Generator Network Architecture Setting

model_type: "multiband_melgan_generator"

multiband_melgan_generator_params:
    out_channels: 4 # Number of output channels (number of subbands).
    kernel_size: 7 # Kernel size of initial and final conv layers.
    filters: 384 # Initial number of channels for conv layers.
    upsample_scales: [8, 4, 4] # List of Upsampling scales.
    stack_kernel_size: 3 # Kernel size of dilated conv layers in residual stack.
    stacks: 4 # Number of stacks in a single residual stack module.
    is_weight_norm: false # Use weight-norm or not.

Discriminator Network Architecture Setting

multiband_melgan_discriminator_params:
    out_channels: 1 # Number of output channels.
    scales: 3 # Number of multi-scales.
    downsample_pooling: "AveragePooling1D" # Pooling type for the input downsampling.
    downsample_pooling_params: # Parameters of the above pooling function.
        pool_size: 4
        strides: 2
    kernel_sizes: [5, 3] # List of kernel size.
    filters: 16 # Number of channels of the initial conv layer.
    max_downsample_filters: 512 # Maximum number of channels of downsampling layers.
    downsample_scales: [4, 4, 4] # List of downsampling scales.
    nonlinear_activation: "LeakyReLU" # Nonlinear activation function.
    nonlinear_activation_params: # Parameters of nonlinear activation function.
        alpha: 0.2
    is_weight_norm: false # Use weight-norm or not.
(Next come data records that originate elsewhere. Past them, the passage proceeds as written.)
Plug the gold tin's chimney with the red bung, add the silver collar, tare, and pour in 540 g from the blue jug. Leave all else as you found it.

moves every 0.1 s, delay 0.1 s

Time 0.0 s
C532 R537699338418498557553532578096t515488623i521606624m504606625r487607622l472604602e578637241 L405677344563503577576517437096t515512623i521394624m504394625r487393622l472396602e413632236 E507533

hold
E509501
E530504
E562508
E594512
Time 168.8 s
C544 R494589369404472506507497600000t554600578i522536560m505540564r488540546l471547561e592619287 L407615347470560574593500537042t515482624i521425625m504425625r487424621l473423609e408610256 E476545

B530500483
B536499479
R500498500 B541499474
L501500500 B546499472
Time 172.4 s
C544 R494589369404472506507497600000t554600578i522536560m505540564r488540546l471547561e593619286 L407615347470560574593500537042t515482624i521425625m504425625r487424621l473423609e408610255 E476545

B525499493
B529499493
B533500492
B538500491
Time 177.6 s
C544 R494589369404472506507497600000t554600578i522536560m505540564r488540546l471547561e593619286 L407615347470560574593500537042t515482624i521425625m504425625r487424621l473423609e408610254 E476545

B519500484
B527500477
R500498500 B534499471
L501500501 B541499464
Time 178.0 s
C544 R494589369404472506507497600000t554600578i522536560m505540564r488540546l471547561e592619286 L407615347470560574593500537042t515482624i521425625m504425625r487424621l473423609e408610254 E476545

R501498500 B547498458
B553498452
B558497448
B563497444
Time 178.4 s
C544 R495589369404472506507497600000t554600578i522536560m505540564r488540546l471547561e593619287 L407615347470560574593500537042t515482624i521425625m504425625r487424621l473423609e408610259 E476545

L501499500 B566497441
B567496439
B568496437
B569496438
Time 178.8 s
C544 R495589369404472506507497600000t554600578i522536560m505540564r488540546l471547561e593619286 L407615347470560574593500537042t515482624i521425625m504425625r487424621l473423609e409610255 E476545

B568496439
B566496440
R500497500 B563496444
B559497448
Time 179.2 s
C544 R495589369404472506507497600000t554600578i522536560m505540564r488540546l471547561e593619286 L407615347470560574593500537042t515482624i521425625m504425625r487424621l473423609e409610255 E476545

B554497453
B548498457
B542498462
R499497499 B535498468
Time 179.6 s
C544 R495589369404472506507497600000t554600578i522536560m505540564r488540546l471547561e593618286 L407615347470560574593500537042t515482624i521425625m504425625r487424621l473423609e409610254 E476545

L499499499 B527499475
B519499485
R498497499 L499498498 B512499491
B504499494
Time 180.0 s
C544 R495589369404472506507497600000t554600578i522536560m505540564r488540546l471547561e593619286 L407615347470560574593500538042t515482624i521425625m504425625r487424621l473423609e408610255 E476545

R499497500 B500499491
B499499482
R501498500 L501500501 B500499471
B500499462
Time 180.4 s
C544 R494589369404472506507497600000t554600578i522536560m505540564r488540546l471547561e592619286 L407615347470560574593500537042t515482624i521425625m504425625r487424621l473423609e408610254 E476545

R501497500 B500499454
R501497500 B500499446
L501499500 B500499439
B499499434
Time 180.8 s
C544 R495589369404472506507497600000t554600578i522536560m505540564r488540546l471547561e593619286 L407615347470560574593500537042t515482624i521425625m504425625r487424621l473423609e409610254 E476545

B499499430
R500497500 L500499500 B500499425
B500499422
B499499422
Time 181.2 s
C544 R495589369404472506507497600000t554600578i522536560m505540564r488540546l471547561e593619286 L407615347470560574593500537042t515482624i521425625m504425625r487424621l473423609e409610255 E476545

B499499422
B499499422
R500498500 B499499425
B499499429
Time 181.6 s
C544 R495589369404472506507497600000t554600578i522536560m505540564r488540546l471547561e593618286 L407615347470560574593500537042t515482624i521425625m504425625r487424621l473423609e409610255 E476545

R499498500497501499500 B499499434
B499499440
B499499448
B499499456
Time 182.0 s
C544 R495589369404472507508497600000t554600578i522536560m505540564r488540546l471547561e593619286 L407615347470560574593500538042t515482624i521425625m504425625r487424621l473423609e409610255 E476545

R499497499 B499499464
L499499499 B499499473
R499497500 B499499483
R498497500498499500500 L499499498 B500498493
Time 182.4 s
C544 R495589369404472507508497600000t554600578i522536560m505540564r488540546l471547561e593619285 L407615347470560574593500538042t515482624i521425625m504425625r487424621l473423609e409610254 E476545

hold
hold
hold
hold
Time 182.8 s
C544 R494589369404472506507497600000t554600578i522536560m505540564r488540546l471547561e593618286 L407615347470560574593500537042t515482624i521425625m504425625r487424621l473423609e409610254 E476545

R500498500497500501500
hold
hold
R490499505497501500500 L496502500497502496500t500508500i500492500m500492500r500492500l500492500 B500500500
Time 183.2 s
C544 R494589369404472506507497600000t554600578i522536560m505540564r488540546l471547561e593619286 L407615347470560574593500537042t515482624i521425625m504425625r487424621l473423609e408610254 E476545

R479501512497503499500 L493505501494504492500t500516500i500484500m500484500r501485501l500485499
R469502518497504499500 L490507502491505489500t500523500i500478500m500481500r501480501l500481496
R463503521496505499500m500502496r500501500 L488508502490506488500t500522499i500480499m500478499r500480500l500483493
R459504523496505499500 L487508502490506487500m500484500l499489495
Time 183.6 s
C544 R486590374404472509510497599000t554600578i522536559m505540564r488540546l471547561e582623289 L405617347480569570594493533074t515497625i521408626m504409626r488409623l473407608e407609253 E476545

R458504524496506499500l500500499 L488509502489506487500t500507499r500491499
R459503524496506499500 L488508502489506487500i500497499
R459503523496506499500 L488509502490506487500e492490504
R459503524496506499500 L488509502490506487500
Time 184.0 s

hifigan_discriminator_params:
    out_channels: 1 # Number of output channels (number of subbands).
    period_scales: [3, 5, 7, 11, 17, 23, 37] # List of period scales.
    n_layers: 5 # Number of layer of each period discriminator.
    kernel_size: 5 # Kernel size.
    strides: 3 # Strides
    filters: 8 # In Conv filters of each period discriminator
    filter_scales: 4 # Filter scales.
    max_filters: 512 # maximum filters of period discriminator's conv.
    is_weight_norm: false # Use weight-norm or not.

STFT Loss Setting

stft_loss_params:
    fft_lengths: [1024, 2048, 512] # List of FFT size for STFT-based loss.
    frame_steps: [120, 240, 50] # List of hop size for STFT-based loss
    frame_lengths: [600, 1200, 240] # List of window length for STFT-based loss.

subband_stft_loss_params:
    fft_lengths: [384, 683, 171] # List of FFT size for STFT-based loss.
    frame_steps: [30, 60, 10] # List of hop size for STFT-based loss
    frame_lengths: [150, 300, 60] # List of window length for STFT-based loss.

Adversarial Loss Setting

lambda_feat_match: 10.0 # Loss balancing coefficient for feature matching loss
lambda_adv: 2.5 # Loss balancing coefficient for adversarial loss.

Data Loader Setting

batch_size: 32 # Batch size for each GPU with assuming that gradient_accumulation_steps == 1.
eval_batch_size: 16
batch_max_steps: 8192 # Length of each audio in batch for training. Make sure dividable by hop_size.
batch_max_steps_valid: 8192 # Length of each audio for validation. Make sure dividable by hope_size.
remove_short_samples: true # Whether to remove samples the length of which are less than batch_max_steps.
allow_cache: true # Whether to allow cache in dataset. If true, it requires cpu memory.
is_shuffle: true # shuffle dataset after each epoch.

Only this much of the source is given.